Article

Notes: In connection with a contract to provide equipment for Tri-County Metropolitan Transportation District of Oregon (Buyer/Beneficiary), Mark Guetzko, Lisa Guetzko, Richard Altorfer, Seedorff Masonry, Inc., Dale Kartman, Susan Kartman, and Seedorff Partnership, L.P. (Sureties) undertook to reimburse KeyBank National Association (Issuer) for its LC in favor of Beneficiary to be drawn in the event of non-performance. After a series of convoluted dealings between Buyer/Beneficiary and Colorado Railcar Manufacturing, LLC (Manufacturer), in which Buyer/Beneficiary sought to assist Manufacturer in producing equipment and avoiding insolvency, Buyer/Beneficiary sought to draw on the LC whereupon Sureties sought and obtained an injunction against this drawing.
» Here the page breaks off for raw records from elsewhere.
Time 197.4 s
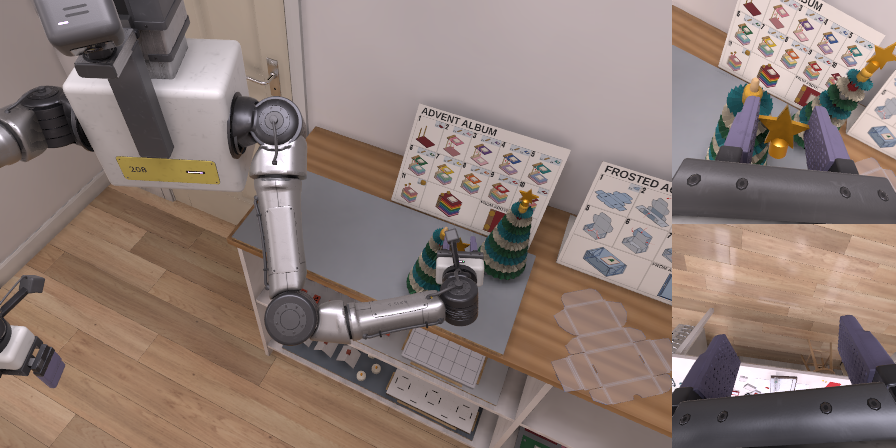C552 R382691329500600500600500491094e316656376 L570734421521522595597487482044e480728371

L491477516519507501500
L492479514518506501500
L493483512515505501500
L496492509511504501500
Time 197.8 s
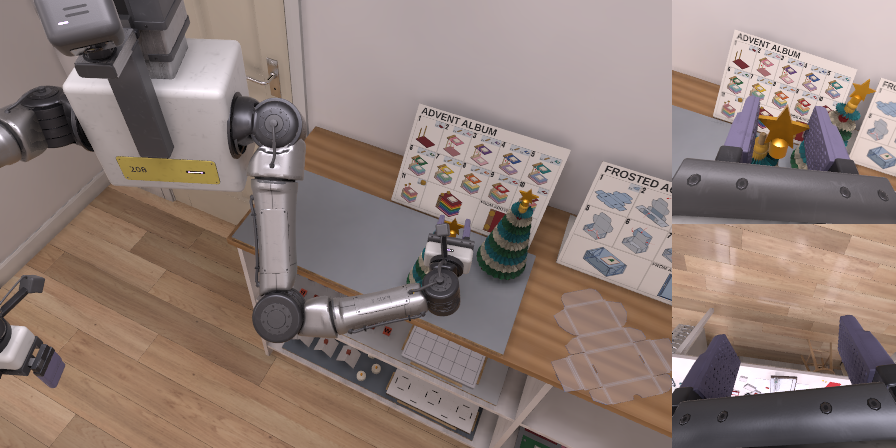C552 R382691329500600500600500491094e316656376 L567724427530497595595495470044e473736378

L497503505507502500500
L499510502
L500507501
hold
Later, a separate action was filed in the state of Oregon styled as CRM Collateral II, Inc. v. Tri-County Metropolitan Transportation District of Oregon, 2009 WL 5173495, which is also abstracted in this volume.

After Sureties filed a petition seeking declaratory judgment injunctive relief in the Iowa District Court for Clayton County state courts, the action was removed to the federal U.S. District Court for the Northern District of Iowa. Shortly after, CRM Collateral II, Inc. (Applicant) moved to intervene as a plaintiff. The U.S. District Court for the Northern District of Iowa, Eastern Division, Scoles, J., noted that Applicant had failed to show that it was entitled to intervene as a matter of right pursuant to Federal Rule of Civil Procedure 24(a)(2). The Judge observed that the seven individual plaintiffs were the shareholders of the Applicant company and sought identical relief, and granted the motion based on Fed. R. Civ. P. 24(b)(1)(B), which allows discretion regarding anyone who, inter alia, shares a common claim with the plaintiff.

In a subsequent motion, Sureties and Applicant sought to remand the case to Iowa state District Court for Clayton County, asserting that the amount in controversy did not exceed US$75,000, pursuant to the jurisdictional requirements of 28 USC Section 1332 for federal jurisdiction, because they sought only to maintain the status quo, namely, preventing Issuer from honoring the LC. Issuer argued that Sureties and Applicant sought to avoid paying the reimbursement for the LC in the amount of US$3,000,000, so the amount in controversy was greater than US$75,000. The U.S. District Court for the Northern District of Iowa, Eastern Division, McManus, J., agreed with Issuer, but ruled that Issuer had failed to properly plead jurisdictional citizenship requirements. For that reason, the court ordered the case remanded unless Issuer timely filed a supplemental jurisdictional statement pleading subject matter jurisdiction by a specified date.